We compared between K5.4 and K6.1.25 and found that Hibernation does not save the reserve area on K5.4 because it is blocked by pfn_valid.

Therefore, we have added the following workaround to skip some reserved memory sections.

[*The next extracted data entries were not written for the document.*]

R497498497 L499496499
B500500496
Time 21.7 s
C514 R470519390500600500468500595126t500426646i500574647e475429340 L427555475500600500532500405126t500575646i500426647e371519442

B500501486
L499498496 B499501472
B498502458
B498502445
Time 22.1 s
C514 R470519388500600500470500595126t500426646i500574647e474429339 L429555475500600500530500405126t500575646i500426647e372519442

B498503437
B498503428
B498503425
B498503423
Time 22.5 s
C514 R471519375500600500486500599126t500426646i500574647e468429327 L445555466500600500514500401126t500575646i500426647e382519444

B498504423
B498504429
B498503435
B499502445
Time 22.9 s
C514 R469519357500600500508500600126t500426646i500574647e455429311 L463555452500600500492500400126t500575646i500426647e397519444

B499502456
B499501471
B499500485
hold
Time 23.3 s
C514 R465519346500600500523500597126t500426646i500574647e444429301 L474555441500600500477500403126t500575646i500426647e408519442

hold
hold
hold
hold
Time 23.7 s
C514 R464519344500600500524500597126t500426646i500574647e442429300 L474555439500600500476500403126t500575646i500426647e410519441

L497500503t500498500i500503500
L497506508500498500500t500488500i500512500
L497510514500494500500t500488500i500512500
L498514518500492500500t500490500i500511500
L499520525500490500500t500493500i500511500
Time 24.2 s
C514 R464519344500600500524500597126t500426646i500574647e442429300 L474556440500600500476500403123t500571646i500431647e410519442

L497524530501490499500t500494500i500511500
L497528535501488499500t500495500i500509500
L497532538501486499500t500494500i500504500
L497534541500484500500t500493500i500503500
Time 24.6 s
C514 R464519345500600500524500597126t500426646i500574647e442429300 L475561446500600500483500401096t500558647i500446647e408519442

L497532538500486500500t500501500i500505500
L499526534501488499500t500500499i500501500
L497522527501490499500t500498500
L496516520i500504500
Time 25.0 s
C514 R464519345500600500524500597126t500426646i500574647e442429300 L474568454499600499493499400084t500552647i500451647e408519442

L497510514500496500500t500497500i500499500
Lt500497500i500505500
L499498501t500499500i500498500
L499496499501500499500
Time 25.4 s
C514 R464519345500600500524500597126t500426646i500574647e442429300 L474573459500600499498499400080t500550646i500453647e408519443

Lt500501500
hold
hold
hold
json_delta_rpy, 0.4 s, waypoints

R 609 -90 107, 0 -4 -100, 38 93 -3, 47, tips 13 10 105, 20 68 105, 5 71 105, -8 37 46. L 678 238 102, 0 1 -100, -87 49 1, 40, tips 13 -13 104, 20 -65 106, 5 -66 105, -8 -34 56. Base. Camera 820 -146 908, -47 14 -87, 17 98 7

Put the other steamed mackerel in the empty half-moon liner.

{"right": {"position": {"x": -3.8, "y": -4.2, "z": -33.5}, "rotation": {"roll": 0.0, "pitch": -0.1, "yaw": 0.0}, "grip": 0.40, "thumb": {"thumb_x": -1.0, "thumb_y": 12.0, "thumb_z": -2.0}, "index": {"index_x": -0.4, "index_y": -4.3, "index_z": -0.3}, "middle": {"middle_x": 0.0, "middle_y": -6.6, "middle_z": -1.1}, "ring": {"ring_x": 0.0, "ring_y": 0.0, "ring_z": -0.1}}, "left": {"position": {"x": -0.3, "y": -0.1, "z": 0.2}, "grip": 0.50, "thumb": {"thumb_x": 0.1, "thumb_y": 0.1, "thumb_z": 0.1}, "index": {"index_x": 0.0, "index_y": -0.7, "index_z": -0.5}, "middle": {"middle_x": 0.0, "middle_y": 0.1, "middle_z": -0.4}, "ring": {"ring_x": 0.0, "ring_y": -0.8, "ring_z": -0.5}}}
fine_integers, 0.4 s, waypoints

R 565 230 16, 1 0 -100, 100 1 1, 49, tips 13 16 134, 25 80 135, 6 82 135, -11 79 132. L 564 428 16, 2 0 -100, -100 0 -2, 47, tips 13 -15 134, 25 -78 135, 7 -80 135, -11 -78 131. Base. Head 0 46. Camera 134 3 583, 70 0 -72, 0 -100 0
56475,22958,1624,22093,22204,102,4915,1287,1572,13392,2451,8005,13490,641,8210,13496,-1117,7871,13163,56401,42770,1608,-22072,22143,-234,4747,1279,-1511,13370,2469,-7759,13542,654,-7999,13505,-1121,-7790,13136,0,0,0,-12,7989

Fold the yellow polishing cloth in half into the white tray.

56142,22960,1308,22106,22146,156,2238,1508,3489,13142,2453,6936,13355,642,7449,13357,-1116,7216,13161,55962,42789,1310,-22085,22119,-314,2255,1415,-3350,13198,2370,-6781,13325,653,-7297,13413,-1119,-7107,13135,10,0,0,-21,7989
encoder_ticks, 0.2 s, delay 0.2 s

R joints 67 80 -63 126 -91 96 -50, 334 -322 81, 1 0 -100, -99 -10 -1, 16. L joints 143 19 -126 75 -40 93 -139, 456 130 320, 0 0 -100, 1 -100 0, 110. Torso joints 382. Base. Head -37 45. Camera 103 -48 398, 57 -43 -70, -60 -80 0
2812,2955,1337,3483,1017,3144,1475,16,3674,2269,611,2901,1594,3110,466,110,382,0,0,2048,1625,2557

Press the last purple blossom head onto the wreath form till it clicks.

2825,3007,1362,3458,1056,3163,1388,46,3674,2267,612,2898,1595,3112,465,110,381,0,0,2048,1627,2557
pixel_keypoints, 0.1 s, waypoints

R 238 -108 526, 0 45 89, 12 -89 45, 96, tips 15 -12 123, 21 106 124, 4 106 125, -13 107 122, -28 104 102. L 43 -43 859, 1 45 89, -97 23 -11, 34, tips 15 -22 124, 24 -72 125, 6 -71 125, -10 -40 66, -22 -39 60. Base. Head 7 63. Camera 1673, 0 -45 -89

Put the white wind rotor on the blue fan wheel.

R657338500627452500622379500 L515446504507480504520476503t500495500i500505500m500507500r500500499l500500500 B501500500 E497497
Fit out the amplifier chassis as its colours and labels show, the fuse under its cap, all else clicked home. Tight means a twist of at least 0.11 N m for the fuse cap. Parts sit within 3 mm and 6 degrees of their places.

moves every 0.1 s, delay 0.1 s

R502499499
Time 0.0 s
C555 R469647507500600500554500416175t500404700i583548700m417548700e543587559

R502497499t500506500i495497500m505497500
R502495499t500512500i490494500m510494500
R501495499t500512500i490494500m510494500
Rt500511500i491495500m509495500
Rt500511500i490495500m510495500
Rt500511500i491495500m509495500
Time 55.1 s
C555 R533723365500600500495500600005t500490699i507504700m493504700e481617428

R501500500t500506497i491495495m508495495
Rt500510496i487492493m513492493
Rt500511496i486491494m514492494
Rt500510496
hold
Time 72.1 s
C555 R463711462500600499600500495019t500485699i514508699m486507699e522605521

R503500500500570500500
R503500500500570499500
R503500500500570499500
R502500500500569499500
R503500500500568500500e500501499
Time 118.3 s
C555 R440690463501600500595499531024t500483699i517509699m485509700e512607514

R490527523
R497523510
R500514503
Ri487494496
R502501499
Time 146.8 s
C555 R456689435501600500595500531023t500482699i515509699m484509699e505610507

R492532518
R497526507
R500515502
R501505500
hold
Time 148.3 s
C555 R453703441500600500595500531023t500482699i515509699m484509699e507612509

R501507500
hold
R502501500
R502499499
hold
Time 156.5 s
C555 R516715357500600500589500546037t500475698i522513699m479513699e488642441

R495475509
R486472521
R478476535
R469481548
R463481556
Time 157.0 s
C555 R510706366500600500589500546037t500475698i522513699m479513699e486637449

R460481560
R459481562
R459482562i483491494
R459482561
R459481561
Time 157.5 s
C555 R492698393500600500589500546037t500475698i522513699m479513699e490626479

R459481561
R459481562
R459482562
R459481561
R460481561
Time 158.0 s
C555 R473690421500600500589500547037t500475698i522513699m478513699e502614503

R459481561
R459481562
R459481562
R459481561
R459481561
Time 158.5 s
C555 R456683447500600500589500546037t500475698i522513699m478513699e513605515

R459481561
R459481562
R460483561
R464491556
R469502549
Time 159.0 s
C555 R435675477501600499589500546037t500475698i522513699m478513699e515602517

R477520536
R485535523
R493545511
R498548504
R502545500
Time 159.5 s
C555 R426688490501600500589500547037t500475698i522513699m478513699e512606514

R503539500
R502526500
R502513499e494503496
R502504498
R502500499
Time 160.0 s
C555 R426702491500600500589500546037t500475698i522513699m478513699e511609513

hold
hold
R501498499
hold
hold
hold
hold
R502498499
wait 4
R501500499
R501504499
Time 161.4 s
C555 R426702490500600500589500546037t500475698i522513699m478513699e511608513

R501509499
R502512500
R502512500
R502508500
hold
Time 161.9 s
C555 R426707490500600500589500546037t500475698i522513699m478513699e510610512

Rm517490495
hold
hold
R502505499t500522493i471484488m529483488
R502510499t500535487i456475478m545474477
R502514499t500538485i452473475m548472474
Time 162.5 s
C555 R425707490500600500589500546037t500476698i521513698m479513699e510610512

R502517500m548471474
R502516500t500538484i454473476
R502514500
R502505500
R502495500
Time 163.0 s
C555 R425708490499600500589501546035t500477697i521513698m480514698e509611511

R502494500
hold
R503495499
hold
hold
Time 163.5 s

The skip region is obtained from "cat /proc/iomem".
40000000-42fbffff : System RAM
40008000-410fffff : Kernel code
41200000-4144a25f : Kernel data
43100000-4402ffff : System RAM
45140000-593fffff : System RAM
59401000-5940ffff : System RAM
5941f000-594effff : System RAM
59501180-595fffff : System RAM
59640000-7fffffff : System RAM

static unsigned int pfn_is_reserved(unsigned long pfn){
phys_addr_t phys = __pfn_to_phy
if(phys >= 0x42fc0000 && phys< 0x43100000){
return true;
}
if(phys >= 0x44030000 && phys< 0x45140000){
return true;
}
if(phys >= 0x59400000 && phys< 0x59401000){
return true;
}
if(phys >= 0x59410000 && phys< 0x5941f000){
return true;
}
if(phys >= 0x594f0000 && phys< 0x59501180){
return true;
}
if(phys >= 0x59600000 && phys< 0x59640000){
return true;
}
return false;

}

static struct page *saveable_page(struct zone *zone, unsigned long pfn) {
struct page *page;

if (!pfn_valid(pfn)){
return NULL;
}

if(pfn_is_reserved(pfn))
return NULL;
........


Do you know of any patches that can fix this problem?

thanks

-----Original Message-----
From: Pavel Machek <pavel@xxxxxx>
Sent: Thursday, June 13, 2024 6:52 PM
To: Jia-hao Bai (白家豪) <Jia-hao.Bai@xxxxxxxxxxxx>
Cc: linux-kernel@xxxxxxxxxxxxxxx; rafael@xxxxxxxxxx; Iverlin Wang (王苳霖) <Iverlin.Wang@xxxxxxxxxxxx>; Boy Wu (吳勃誼) <Boy.Wu@xxxxxxxxxxxx>; Seiya Wang (王迺君) <seiya.wang@xxxxxxxxxxxx>; Dengjun Su (苏邓军) <Dengjun.Su@xxxxxxxxxxxx>; Win Yeh (葉昌倫) <Win.Yeh@xxxxxxxxxxxx>; Sowell Peng (彭首偉) <Sowell.Peng@xxxxxxxxxxxx>; Richard-CC Yang (楊職銓) <Richard-CC.Yang@xxxxxxxxxxxx>
Subject: Re: [BUG] Kernel panic when using Hibernation on kernel 6.1.25

Hi!

> I encountered a kernel panic when using the Hibernation on kernel version 6.1.25. Below are the details of the issue:
>
> **Description:**
> When I enable CONFIG_HIBERNATION and assign a specific partition for hibernation resuming and perform a specific operation, the system crashes with a kernel panic.
>
> CONFIG_HIBERNATION=y
> CONFIG_PM_STD_PARTITION="/dev/mmcblk0p16"
>
> **Steps to Reproduce:**
> 1. Set printk to level 8: ` echo 8 > /proc/sys/kernel/printk`
> 2. Set up the swap partition: ` mkswap /dev/mmcblk0p16`
> 3. Enable the swap partition: ` swapon -p -3 /dev/mmcblk0p16`
> 4. Configure hibernation resuming settings: ` echo "/dev/mmcblk0p16" > /sys/power/resume`
> 5. Configure hibernation mode:` echo reboot > /sys/power/disk`
> 6. Perform the operation: ` echo disk > /sys/power/state`
> 7. Observe the kernel panic
>
>
> **Expected Behavior:**
> The operation should complete successfully without causing a kernel panic.
>
> **Actual Behavior:**
> The system crashes with a kernel panic.
>
> **Environment:**
> - Kernel version: 6.1.25
> - Distribution: Yocto 4.0 32bit/Kernel 6.1.25 32bit
> - Hardware: Arm Cortex A55, 1GB RAM

We'd need to know way more about the hardware. Also testing with latest mainline would be useful.

Best regards,
Pavel
--
People of Russia, stop Putin before his war on Ukraine escalates.